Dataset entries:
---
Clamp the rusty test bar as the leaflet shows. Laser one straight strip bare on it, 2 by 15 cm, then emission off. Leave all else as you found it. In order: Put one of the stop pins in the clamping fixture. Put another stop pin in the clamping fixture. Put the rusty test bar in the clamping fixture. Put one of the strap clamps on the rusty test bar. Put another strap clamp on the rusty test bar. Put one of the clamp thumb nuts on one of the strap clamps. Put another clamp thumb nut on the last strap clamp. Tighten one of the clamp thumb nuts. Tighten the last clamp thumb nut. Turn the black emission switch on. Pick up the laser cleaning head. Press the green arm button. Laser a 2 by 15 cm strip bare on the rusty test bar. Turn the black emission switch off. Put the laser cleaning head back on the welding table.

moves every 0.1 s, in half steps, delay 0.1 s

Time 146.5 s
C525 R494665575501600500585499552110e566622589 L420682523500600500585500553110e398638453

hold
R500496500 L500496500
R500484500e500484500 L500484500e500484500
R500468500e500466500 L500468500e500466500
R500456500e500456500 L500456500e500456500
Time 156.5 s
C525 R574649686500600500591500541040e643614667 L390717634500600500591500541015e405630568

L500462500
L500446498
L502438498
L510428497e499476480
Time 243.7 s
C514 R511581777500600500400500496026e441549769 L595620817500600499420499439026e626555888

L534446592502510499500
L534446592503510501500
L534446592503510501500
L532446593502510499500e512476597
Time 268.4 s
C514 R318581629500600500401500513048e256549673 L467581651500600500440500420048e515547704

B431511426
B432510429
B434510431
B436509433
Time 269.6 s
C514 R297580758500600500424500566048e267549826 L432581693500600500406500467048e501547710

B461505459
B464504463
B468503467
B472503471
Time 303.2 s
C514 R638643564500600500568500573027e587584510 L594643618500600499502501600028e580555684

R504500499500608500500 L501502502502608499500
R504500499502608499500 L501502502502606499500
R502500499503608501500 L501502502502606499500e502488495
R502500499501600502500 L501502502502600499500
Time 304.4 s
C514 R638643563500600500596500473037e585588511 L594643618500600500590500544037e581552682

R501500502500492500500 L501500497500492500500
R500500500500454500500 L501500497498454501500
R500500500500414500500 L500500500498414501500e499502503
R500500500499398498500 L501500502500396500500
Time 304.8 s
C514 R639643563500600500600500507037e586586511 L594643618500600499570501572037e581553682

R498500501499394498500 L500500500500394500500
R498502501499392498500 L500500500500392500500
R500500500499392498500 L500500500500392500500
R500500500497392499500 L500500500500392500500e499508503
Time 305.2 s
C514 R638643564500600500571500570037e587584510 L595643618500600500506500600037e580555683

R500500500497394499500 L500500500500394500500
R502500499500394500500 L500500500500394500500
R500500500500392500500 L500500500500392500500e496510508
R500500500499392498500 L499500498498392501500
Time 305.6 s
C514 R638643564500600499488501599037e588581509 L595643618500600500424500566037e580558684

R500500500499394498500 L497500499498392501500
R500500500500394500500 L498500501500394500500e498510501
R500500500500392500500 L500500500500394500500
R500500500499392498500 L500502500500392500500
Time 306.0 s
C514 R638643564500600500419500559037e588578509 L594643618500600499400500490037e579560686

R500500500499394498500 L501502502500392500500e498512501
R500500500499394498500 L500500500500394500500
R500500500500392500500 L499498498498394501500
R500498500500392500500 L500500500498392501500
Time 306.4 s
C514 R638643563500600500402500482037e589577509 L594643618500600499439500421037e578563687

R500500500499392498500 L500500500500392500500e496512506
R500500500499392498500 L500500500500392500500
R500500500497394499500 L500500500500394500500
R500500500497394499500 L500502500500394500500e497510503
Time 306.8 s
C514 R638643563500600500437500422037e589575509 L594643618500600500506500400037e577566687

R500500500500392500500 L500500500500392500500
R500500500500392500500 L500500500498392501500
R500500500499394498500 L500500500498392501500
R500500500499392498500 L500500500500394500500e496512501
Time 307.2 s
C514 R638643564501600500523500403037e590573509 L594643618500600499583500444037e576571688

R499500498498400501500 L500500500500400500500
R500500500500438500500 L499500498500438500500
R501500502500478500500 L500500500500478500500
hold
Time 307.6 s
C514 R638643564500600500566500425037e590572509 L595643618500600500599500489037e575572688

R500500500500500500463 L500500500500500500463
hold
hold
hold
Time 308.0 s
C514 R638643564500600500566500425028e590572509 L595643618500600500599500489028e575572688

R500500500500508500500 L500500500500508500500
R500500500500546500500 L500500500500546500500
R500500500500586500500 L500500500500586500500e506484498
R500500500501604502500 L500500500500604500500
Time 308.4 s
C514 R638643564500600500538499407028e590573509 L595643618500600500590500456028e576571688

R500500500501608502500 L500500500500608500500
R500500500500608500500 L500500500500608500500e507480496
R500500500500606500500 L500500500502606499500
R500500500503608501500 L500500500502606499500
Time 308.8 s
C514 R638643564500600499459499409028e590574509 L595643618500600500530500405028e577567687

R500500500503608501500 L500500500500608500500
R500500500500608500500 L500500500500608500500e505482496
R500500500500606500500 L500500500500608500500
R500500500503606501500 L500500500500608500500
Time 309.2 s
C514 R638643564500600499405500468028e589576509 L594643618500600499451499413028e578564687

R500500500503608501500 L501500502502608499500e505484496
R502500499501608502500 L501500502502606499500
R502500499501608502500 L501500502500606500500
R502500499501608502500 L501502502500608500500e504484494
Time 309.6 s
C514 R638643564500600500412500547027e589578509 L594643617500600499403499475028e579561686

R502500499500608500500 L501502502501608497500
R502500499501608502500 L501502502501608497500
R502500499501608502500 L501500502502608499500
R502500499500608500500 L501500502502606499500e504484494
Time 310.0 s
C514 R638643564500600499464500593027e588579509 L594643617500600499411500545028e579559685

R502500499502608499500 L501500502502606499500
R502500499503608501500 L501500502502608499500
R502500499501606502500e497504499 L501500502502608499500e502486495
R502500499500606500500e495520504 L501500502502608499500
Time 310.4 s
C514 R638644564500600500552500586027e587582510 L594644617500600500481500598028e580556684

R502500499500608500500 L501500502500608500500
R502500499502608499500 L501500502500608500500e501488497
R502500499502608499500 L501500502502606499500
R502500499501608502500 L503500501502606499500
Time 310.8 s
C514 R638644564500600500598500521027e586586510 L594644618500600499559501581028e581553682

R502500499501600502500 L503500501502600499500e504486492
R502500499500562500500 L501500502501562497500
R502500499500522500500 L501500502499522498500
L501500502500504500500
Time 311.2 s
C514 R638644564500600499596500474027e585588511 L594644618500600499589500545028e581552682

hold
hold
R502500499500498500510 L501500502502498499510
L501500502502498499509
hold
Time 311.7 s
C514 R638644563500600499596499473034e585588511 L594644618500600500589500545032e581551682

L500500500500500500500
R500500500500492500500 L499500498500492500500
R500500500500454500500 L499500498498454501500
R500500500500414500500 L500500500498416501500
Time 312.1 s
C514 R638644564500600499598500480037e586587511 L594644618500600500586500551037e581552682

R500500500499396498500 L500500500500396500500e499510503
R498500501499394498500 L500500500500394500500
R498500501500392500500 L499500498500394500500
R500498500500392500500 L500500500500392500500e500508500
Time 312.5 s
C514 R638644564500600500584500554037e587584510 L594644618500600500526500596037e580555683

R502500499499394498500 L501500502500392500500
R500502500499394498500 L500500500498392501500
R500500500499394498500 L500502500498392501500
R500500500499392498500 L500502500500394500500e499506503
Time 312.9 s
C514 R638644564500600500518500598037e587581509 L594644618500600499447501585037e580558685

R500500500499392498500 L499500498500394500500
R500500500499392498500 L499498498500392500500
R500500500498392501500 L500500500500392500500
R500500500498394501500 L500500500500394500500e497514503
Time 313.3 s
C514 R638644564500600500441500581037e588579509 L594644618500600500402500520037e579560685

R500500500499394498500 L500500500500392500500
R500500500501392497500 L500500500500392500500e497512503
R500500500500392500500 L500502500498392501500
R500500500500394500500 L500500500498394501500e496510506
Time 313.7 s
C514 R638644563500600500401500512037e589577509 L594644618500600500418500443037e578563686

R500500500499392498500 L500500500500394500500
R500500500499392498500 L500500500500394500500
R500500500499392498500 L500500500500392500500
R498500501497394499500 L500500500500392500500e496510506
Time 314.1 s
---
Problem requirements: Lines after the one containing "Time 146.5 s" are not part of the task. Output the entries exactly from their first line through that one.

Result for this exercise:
Clamp the rusty test bar as the leaflet shows. Laser one straight strip bare on it, 2 by 15 cm, then emission off. Leave all else as you found it. In order: Put one of the stop pins in the clamping fixture. Put another stop pin in the clamping fixture. Put the rusty test bar in the clamping fixture. Put one of the strap clamps on the rusty test bar. Put another strap clamp on the rusty test bar. Put one of the clamp thumb nuts on one of the strap clamps. Put another clamp thumb nut on the last strap clamp. Tighten one of the clamp thumb nuts. Tighten the last clamp thumb nut. Turn the black emission switch on. Pick up the laser cleaning head. Press the green arm button. Laser a 2 by 15 cm strip bare on the rusty test bar. Turn the black emission switch off. Put the laser cleaning head back on the welding table.

moves every 0.1 s, in half steps, delay 0.1 s

Time 146.5 s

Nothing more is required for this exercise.